Five technologies will be released initially:
· OSL, a programmable shading language for rendering
· Field3d, a voxel data storage library
· Maya Reticule, a Maya Plug-in for camera masking
· Scala Migration, a database migration tool
· Pystring, python-like string handling in C++
Imageworks’ production environment, which is known for its photo-real visual effects, digital character performances, and innovative technologies to facilitate their creation, has incorporated open source solutions, most notably the Linux operating system, for many years. Now the company is contributing back to the open source community by making these technologies available.
To launch these open source technologies, Imageworks engineers will be at SIGGRAPH, the international conference of computer graphics held this year in New Orleans, August 3-8. There will be a “Birds of a Feather” meeting around the topic of voxel data storage, on Thursday, August 6 at 9:30 AM in Room 287 at the Ernest N. Morial Convention Center. Imageworks is also launching a Web site to keep the developer community updated on its open source projects at http://opensource.imageworks.com.
Highlights of the release include the following:
Field3D
Field3D is an open source library for storing voxel data. It provides C++ classes that handle storage in memory, as well as a file format based on HDF5 that allows the C++ objects to easily be written to and read from disk.

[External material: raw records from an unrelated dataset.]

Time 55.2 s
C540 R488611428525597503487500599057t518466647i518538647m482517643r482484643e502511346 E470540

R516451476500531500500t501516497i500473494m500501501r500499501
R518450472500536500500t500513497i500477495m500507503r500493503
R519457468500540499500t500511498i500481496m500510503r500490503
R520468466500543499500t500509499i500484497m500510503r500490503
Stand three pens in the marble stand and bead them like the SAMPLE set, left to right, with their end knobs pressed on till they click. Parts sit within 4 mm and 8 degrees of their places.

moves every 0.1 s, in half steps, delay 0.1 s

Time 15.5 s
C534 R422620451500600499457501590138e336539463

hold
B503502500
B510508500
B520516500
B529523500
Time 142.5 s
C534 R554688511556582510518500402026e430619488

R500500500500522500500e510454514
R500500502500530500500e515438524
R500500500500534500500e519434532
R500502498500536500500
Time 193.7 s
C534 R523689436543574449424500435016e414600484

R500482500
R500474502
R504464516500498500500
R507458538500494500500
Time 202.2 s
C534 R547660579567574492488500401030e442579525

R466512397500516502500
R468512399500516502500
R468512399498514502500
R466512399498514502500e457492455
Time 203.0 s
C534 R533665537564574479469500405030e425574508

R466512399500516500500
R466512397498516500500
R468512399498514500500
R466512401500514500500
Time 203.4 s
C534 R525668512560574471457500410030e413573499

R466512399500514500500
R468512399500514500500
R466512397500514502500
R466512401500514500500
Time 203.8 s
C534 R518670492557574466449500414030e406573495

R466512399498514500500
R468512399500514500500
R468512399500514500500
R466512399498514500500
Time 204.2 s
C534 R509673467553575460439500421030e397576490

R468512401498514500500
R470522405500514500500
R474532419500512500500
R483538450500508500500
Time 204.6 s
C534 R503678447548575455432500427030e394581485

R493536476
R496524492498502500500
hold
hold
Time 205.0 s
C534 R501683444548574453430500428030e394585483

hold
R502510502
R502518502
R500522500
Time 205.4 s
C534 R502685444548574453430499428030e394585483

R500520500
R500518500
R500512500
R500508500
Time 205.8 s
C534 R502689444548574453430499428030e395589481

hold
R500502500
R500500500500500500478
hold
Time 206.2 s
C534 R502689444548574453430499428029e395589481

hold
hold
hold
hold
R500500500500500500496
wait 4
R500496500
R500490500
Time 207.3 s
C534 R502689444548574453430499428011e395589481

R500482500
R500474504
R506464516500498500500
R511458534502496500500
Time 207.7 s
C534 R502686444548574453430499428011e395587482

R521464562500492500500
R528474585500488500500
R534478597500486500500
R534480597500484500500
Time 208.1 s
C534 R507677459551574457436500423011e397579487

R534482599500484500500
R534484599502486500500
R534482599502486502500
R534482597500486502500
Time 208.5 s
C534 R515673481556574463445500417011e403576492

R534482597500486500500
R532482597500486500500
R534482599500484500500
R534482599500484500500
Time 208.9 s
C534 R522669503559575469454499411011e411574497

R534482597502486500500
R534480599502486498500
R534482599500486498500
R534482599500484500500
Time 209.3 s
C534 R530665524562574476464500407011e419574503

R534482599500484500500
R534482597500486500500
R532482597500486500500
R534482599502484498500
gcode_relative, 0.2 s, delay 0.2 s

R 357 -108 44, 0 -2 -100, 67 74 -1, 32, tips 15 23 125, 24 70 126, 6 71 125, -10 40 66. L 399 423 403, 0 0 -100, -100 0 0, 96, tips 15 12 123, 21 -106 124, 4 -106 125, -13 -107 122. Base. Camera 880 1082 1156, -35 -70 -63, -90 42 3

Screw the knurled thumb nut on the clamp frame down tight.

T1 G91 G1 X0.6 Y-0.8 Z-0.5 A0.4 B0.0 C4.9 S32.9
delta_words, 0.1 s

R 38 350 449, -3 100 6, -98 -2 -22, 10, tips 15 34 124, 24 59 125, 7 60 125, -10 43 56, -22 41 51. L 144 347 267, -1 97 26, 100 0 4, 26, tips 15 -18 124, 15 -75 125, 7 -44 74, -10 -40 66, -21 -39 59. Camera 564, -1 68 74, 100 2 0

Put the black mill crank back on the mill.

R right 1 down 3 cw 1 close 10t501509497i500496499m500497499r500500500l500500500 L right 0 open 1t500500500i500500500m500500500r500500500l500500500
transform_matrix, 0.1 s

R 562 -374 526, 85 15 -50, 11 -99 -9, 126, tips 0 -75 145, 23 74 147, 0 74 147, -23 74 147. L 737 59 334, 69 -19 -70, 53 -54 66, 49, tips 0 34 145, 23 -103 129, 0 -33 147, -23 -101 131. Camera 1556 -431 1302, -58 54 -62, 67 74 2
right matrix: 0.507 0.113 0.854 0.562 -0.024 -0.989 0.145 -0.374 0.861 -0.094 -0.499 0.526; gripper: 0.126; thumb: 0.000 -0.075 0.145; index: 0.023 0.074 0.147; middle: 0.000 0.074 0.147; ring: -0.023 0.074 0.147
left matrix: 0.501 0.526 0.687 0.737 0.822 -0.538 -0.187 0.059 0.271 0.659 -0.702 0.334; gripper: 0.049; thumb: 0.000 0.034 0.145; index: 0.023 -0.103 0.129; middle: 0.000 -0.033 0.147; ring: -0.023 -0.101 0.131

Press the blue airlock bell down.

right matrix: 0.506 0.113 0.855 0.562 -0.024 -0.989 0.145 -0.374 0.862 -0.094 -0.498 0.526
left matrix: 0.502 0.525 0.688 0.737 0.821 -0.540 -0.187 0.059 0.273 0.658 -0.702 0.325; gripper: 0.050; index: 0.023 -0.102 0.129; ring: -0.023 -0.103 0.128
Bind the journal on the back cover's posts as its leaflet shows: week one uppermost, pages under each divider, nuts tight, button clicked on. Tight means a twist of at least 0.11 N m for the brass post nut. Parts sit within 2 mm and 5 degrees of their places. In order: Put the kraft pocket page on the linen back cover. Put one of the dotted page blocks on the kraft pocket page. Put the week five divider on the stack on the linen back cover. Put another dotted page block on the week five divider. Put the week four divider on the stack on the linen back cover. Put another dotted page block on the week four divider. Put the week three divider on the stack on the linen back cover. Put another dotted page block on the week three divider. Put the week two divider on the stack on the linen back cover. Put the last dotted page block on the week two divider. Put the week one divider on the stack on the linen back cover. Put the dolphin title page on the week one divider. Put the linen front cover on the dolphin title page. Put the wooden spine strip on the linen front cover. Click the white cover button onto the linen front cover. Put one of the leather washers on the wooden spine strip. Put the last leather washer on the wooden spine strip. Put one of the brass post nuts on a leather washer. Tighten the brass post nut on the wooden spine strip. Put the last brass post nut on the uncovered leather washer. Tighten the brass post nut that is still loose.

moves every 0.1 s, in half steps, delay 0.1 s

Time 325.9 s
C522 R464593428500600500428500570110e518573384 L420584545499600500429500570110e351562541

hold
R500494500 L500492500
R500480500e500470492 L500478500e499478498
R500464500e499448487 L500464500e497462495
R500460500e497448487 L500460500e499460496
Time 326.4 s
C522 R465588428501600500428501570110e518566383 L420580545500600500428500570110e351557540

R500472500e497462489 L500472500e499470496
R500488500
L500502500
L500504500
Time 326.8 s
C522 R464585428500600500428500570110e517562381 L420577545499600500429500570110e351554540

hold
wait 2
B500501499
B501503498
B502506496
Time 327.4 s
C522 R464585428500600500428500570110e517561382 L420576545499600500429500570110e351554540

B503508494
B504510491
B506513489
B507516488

The library was initially developed at Sony Pictures Imageworks as a replacement for the three different in-house file formats already used to store voxel data. It is the foundation for Imageworks’ in-house simulation framework and volume rendering software. It is actively used in production.
Scala Migrations
Scala Migrations is a library to manage upgrades and rollbacks to database schemas. Migrations allow a source control system to manage together the database schema and the code using the schema. It is designed to allow multiple developers working on a project with a database backend to design schema modifications independently, apply the migrations to their local database for debugging and when complete, check them into a source control system to manage as one manages normal source code.
The package is based off Ruby on Rails Migrations and in fact shares the exact same schema migration table to manage the list of installed migrations. The Scala Migrations library utilizes the clean Scala language to write easy to understand migrations. Scala Migrations provides a database abstraction layer that allows migrations to target any supported database vendor.
OSL (Open Shading Language)
Open Shading Language (OSL) is a small but rich language for programmable shading in advanced renderers and other applications. OSL is similar to C, as well as other shading languages; however, it is specifically designed for advanced rendering algorithms with features such as radiance closures, BRDFs, and deferred ray tracing as first-class concepts.
The OSL project includes a complete language specification, a compiler from OSL to an intermediate assembly-like byte code, an interpreter that executes OSL shaders on collections of points in a SIMD manner, and extensive standard shader function library. These all exist as libraries with straightforward C++ APIs, and so may be easily integrated into existing renderers, compositing packages, image processing tools, or other applications. Additionally, the source code can be easily customized to allow for renderer-specific extensions or alterations, or custom back-ends to translate to GPUs or other special hardware.
Pystring
Pystring is a collection of C++ functions which match the interface and behavior of python’s string class methods using std::string. Implemented in C++, it does not require or make use of a python interpreter. Rather, it provides convenience and familiarity for common string operations not included in the standard C++ library. It’s also useful in environments where both C++ and python are used.
Maya Reticle
Originally developed at Sony Pictures Imageworks, spReticleLoc is a Maya C++ plug-in plus MEL code that creates a reticule for a camera. It allows for various camera reference masks to be displayed when looking through the camera, such as filmback, projection gate, and pan and scan attributes
The value of predefined parameters can be displayed in selectable areas, such as the camera focal length and name, current aspect ratio, frame number, name of the show and shot, Maya scene file name, current user name, etc. Arbitrary textural information can be displayed as well.